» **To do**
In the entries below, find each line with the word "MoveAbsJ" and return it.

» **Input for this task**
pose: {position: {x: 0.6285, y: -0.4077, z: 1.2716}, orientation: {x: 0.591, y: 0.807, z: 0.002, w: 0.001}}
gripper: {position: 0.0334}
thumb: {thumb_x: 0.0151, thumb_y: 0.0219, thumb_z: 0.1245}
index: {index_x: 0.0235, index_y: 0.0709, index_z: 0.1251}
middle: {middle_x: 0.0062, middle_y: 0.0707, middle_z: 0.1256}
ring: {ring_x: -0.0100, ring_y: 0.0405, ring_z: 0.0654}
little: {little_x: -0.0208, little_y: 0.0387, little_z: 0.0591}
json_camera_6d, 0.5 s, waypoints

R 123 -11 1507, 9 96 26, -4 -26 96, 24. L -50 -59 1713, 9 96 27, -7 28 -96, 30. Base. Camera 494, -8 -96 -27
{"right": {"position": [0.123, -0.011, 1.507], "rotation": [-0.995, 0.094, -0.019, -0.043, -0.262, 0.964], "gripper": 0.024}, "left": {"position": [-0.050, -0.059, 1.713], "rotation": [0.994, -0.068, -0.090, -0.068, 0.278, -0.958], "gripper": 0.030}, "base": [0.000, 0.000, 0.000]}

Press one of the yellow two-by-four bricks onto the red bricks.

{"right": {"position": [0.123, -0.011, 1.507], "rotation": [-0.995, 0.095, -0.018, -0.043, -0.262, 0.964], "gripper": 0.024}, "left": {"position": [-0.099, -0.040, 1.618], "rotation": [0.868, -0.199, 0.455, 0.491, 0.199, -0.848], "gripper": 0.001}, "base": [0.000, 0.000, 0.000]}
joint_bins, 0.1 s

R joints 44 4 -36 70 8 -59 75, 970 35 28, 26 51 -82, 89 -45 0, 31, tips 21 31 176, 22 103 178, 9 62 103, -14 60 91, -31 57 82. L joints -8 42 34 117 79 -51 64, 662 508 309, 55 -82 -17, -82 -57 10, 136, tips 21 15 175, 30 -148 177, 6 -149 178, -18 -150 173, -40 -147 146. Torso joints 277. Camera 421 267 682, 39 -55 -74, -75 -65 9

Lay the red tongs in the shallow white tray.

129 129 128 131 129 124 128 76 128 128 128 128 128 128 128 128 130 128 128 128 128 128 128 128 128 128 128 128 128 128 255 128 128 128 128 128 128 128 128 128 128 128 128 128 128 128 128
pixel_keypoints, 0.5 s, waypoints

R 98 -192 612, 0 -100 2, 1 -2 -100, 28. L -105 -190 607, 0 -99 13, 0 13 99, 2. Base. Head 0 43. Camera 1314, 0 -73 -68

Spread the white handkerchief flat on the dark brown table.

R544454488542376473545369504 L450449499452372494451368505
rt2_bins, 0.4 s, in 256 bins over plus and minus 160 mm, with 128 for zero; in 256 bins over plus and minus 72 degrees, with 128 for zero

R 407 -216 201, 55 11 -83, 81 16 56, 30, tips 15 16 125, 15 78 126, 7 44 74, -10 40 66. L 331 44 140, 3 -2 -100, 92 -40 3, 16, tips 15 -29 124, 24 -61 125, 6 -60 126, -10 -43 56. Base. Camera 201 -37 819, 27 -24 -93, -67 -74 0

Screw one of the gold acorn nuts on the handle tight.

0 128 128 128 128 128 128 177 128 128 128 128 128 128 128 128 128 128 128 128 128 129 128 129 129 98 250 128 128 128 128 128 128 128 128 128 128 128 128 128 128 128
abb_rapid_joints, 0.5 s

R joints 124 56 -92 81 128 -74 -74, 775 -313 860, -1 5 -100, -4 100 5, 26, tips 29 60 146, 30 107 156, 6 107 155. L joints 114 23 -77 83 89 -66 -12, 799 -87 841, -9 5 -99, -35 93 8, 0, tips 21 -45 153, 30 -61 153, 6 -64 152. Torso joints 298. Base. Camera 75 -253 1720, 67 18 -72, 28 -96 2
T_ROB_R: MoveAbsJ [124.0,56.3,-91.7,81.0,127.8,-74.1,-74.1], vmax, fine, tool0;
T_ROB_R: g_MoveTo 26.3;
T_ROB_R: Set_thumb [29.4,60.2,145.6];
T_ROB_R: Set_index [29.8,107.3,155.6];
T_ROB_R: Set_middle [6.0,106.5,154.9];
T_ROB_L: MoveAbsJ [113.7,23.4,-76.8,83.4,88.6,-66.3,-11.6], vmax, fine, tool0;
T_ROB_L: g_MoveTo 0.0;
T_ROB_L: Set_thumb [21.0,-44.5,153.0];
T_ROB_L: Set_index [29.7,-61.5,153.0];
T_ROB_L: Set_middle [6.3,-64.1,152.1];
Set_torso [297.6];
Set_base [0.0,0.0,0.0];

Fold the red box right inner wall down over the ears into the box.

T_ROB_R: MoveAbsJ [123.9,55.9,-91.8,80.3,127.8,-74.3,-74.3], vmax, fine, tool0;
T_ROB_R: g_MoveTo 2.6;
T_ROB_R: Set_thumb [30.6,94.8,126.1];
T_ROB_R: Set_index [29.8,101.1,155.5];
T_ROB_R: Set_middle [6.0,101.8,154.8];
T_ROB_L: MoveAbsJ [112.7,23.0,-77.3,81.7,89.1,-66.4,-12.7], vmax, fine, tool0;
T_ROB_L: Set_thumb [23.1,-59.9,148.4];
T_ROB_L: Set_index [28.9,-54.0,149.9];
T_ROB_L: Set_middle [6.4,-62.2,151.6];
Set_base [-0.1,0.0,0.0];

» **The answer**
T_ROB_R: MoveAbsJ [124.0,56.3,-91.7,81.0,127.8,-74.1,-74.1], vmax, fine, tool0;
T_ROB_L: MoveAbsJ [113.7,23.4,-76.8,83.4,88.6,-66.3,-11.6], vmax, fine, tool0;
T_ROB_R: MoveAbsJ [123.9,55.9,-91.8,80.3,127.8,-74.3,-74.3], vmax, fine, tool0;
T_ROB_L: MoveAbsJ [112.7,23.0,-77.3,81.7,89.1,-66.4,-12.7], vmax, fine, tool0;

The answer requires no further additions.